Foil Back: a gemstone with foil or metal set behind it to enhance it and reflect more light.
Foliate: a leaf shape.
French Jet: shiny black glass made to imitate real jet.
Fruit Salad: moulded stones to imitate fruit in 20th century costume jewellery.
Gilding: a very thin layer of gold in stuck onto cheaper metal to imitate solid gold.
Guilloché: pattern engraved on metal and covered in translucent enamel.
Hair Jewellery: made from intricately woven hair to remember loved ones, popular in the mid 19th century.
Hallmark: a mark on metal objects to show the date, manufacturer and place of manufacture.
Inclusion: a flaw or foreign body inside a gemstone.
Intaglio: a design carved into a stone or gemstone.
Jelly Belly: usually clear Lucite or glass set into an animal shape to form the ‘belly’.
Jet: fossilized wood used for mourning jewellery in the 19th century.

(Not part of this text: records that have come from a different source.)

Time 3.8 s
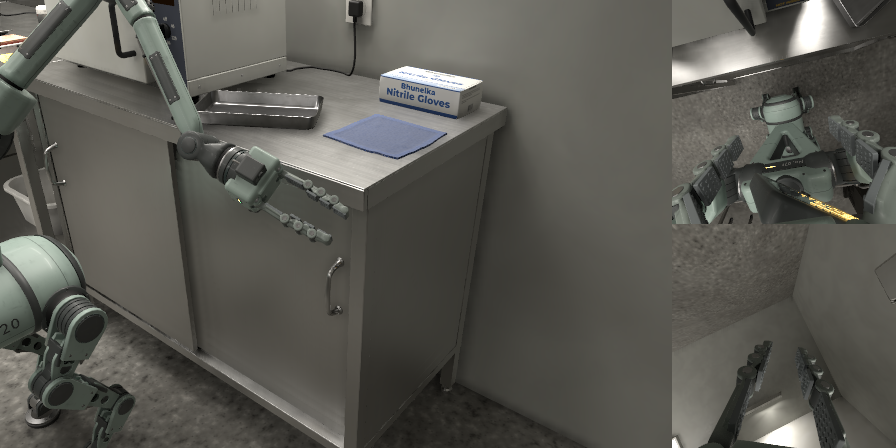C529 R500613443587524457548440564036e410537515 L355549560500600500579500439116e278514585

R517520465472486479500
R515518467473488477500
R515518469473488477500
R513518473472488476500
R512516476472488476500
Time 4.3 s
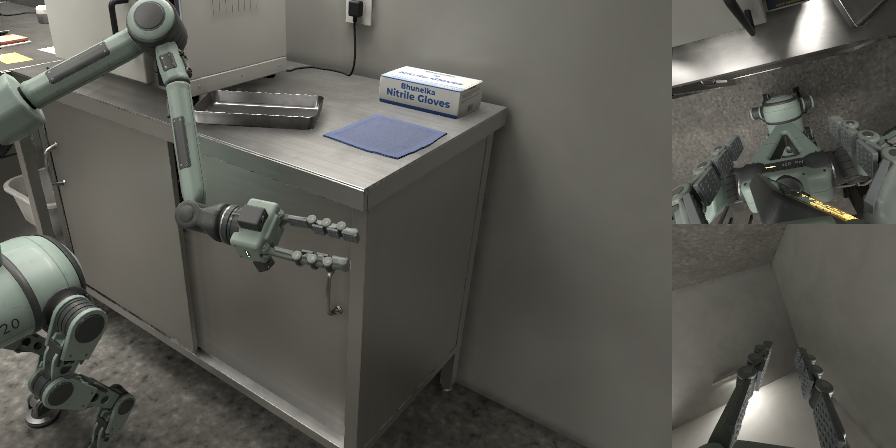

Lariat: a long necklace which is knotted or looped.
Locket: a compartment which opens to hold a photo or lock of hair.
Lucite: clear resin invented in 1937.
Machine Stamping: decoration on metal cut by machine and not by hand.

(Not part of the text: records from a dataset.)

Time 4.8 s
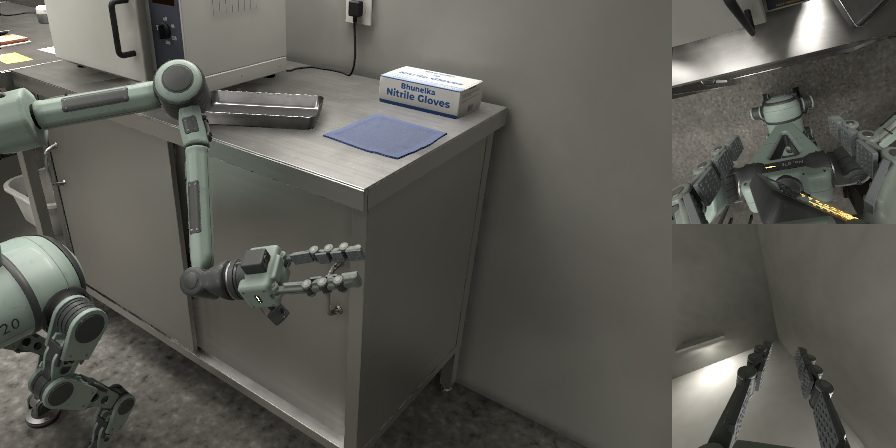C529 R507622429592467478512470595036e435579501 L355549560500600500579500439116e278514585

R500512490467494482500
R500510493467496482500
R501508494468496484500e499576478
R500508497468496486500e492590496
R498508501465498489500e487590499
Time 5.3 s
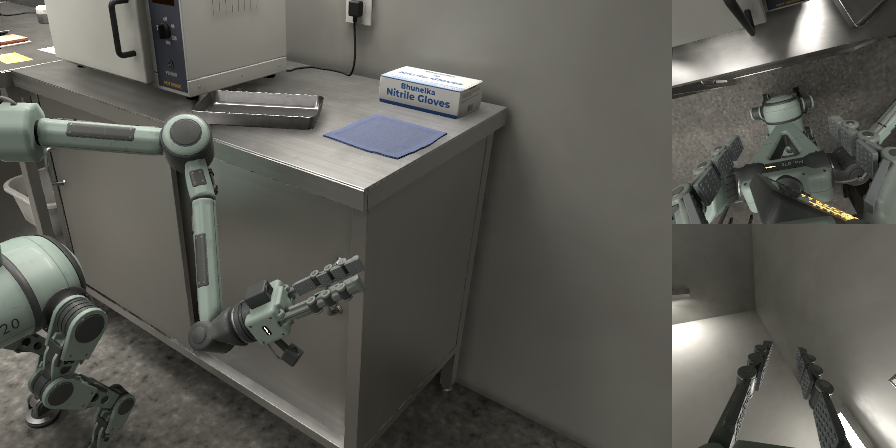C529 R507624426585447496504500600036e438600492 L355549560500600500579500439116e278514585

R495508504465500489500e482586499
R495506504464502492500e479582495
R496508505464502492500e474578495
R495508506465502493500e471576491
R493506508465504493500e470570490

Micromosaic: miniature mosaic on a piece of jewellery.
Millefiori: decoration made from the cross-section of fused glass canes.

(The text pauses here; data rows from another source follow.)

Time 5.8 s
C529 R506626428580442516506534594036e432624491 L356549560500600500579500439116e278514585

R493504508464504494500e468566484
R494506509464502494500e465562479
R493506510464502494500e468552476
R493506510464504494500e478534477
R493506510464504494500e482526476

Millegrain: jewellery setting made from beaded metalwork.
Mizpah: Hebrew for “God watch over you” and written on much Victorian jewellery.
Modernism: simple geometric designs popular in the mid 20th century.
Mourning Jewellery: jewellery to remember a deceased loved one often made from jet or containing hair or a picture popular in the Victorian period.
Murano Glass: glass made in the Murano district near Venice, Italy.
Parure: matching set of four or five pieces of jewellery.
Paste: a type of glass cut to imitate diamonds and precious stones.